Dans les années ‘70, certains chercheurs comme Bowlby ou Ainsworth ont tenté d’étudier en laboratoire certains principes psychanalytiques, dont celui de la qualité de l’attachement envers la mère. Pour faire une histoire courte, on observe chez certains enfants un attachement dit "sécurisant", c’est-à-dire qu’ils sont capables de se servir de leur parent comme d’une base de sécurité à partir de laquelle ils peuvent explorer leur environnement. Pour ceux-là, en cas d’expérience désagréable ou troublante (comme l’arrivée d’un étranger, par exemple), la mère réussira à consoler efficacement le bébé. 

Un autre type d’attachement est décrit comme "anxieux-ambivalent". Les enfants qu’on catégorise comme tels tendent à coller à leur parent plutôt qu’explorer; leurs explorations sont faites de façon non structurée. Ils semblent souvent craindre qu’on les abandonne - c’est la partie "anxieuse" qui les décrit. La partie "ambivalence" vient du fait que lorsque leur peur de l’abandon s’avère confirmée, leur parent n’apparaît plus comme une source de réconfort: l’enfant peut être fâché contre lui, refuser les étreintes… et pleurer. 
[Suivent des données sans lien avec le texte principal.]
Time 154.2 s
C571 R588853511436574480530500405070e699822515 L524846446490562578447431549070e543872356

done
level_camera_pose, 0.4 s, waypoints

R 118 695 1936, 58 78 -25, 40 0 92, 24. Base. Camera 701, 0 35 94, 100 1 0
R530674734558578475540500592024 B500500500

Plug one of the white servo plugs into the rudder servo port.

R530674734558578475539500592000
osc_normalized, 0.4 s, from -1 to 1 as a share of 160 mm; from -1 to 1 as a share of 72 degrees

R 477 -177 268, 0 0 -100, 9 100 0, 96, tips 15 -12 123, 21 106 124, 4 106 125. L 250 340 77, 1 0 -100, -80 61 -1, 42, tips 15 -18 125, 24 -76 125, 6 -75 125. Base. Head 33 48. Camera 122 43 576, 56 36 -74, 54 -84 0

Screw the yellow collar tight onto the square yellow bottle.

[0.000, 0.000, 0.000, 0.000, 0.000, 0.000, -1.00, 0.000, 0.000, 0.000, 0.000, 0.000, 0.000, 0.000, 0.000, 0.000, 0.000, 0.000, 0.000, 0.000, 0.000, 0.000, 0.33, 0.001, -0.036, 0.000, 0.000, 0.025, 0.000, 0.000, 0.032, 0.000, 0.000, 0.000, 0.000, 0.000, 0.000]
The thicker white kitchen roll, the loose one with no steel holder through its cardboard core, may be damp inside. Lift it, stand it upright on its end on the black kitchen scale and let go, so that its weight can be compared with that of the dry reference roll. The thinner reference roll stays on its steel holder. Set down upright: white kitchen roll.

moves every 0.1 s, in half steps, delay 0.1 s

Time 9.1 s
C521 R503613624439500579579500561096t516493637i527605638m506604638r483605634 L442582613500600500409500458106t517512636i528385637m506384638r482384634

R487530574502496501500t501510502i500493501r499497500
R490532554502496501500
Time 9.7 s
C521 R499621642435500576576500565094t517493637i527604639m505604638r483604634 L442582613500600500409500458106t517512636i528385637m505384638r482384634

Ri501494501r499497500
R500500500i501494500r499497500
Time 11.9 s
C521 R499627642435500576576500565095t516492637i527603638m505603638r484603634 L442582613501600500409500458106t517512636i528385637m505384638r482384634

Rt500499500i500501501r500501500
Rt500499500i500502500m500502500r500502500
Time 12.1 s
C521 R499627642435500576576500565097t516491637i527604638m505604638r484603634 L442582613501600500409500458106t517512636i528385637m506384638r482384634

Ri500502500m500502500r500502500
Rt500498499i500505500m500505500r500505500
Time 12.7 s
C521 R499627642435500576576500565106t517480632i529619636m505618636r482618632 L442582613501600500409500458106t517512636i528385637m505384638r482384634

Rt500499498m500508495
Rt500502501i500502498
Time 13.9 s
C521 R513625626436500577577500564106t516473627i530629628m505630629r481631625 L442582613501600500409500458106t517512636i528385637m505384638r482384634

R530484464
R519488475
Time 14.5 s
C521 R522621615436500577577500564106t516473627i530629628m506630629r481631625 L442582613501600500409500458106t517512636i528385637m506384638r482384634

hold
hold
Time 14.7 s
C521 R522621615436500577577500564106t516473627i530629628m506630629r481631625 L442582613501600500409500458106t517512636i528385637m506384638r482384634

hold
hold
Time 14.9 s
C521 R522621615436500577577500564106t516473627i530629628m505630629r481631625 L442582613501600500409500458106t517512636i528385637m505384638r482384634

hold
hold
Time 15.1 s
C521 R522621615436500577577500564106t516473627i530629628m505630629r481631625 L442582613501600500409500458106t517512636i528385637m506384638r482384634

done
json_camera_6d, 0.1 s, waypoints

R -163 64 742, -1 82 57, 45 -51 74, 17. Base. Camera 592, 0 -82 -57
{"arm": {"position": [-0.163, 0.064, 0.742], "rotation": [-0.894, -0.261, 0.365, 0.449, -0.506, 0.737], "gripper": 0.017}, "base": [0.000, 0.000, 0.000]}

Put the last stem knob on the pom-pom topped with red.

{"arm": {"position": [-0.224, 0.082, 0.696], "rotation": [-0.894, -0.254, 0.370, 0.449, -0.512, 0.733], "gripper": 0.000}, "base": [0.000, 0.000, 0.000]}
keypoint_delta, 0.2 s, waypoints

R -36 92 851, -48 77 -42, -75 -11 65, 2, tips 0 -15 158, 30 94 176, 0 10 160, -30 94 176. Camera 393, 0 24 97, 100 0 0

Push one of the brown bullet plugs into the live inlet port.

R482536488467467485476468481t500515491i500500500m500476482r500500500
Certaines recherches ont tenté de classer des individus adultes selon leur type d’attachement. Ici encore, le type "anxieux-ambivalent" est caractérisé par une peur de l’abandon qui se manifeste comme un désir de fusion à l’autre (évidemment souvent déçu, ce qui confirme la peur de l’abandon et continue le cycle!) et d’une émotivité en dents de scie où l’amour-passion peut côtoyer la colère et la déprime profonde… durant la même journée. En d’autres termes… des paquets de trouble. ;)

Qu’est-ce qui détermine les styles d’attachement? Principalement l’attitude du parent nourricier (en relation avec le tempérament de l’enfant). La constance de l’environnement et le sentiment de l’enfant d’être en sécurité semblent les deux éléments les plus importants pour développer un attachement sécure. Mais tous les parents ne sont pas en mesure de les offrir… 

Cette présentation est assez superficielle, du genre qu’on retrouve dans les manuels de psycho du développement. Ceux qui s’y intéressent n’auront aucune peine à creuser davantage le sujet!